Drafting Israeli women for combat or as front-line support personnel of Israel Defense Forces is questionable. Girls should learn to be mothers, not killers. War changes people’s outlook on basic values. Being ready to kill an enemy child, even accidentally or in self-defense, is antithetical to the tenderness a woman feels for her own child. Equality before the law does not change the fact that men and women are different; if crime is predominantly a male occupation, war is even more so. Women are little represented in the Israel Defense Forces' air or tank divisions. Israel does not anticipate another all-out war like the 1948 Arab-Israeli war, where every Israeli counted since weapons were so scarce. Israel needs more mothers, not more soldiers.

After 1948, Israel won through mobility because Israel Defense Forces were better, not larger. A huge conventional Israel Defense Forces is obsolete and useless in Islamic terrorist warfare. Size of Israel Defense Forces compensates for the inefficiency developed both from self-restraint and Israeli’s unwillingness to fight for changing Israeli political doctrines, unlike 1948 and 1973 Arab-Israeli wars when danger to Israel was clear and present. The Israel Defense Forces crosses a dangerous barrier toward the American-style bureaucratized saber-rattling monster, with expensive useless or insufficiently tested weapons, corps hanging onto similar weapons and losing specialization, commanders guided by self-aggrandizement instead of efficiency and demanding more weapons without cooperative regard to procurement needs of other corps and the capacity of the Israeli economy. The Israel Defense Forces became too big to retain its early venturesome spirit. Elected commanders of Israel Defense Forces instead of conformist Israeli political appointees, larger outsourcing of maintenance to private Israeli firms and tactical operation to mercenaries, and drastically reduced financing or increased participation in Middle East and other conflicts might slow the Israel Defense Forces’ deterioration.

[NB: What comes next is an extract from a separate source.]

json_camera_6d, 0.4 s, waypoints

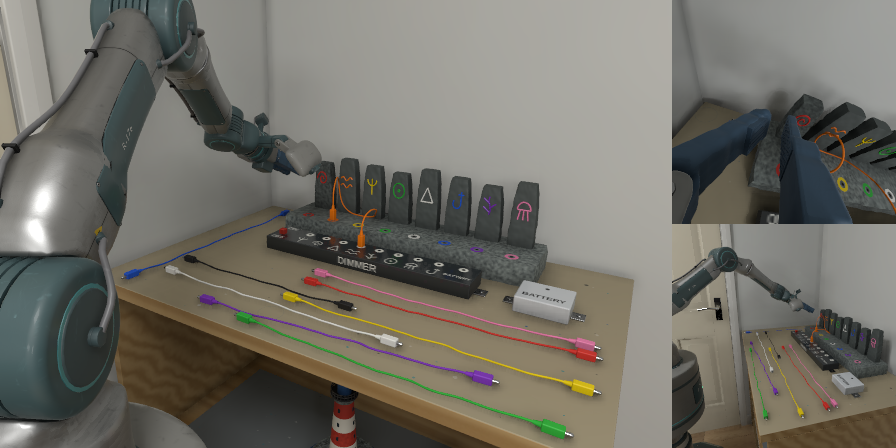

It makes sense for Israel to change Israel Defense Forces in peacetime. Equipment maintenance can be outsourced to private Israeli companies, reducing costs to Israeli economy and creating an internationally competitive sector of the Israeli economy. Israel Defense Forces personnel can be reduced to a nucleus adequate to command, control, and gather intelligence, swiftly expandable by conscription if Arab-Israeli war looms. That would, however, mean Israeli pre-emptive-strike policy, since otherwise Israel’s Islamic enemies could easily disrupt Israeli economy by faking mobilization to keep Israel always mobilized.

[3] Talmud teaches that historical descriptions are given in the Bible only for their interpretation, Wajikra rabbah, 1.

[4] Restricted by various arrangements supposedly because of their extreme power, but actually a concession to states not possessing such powerful weapons and to advocates of humane war, preferably with boxing gloves. "Softening" warfare is a reaction to unwillingness of modern soldiers to fight for political objectives. The proper response is not fighting unnecessary wars; making them somewhat less painful only provokes more confrontations.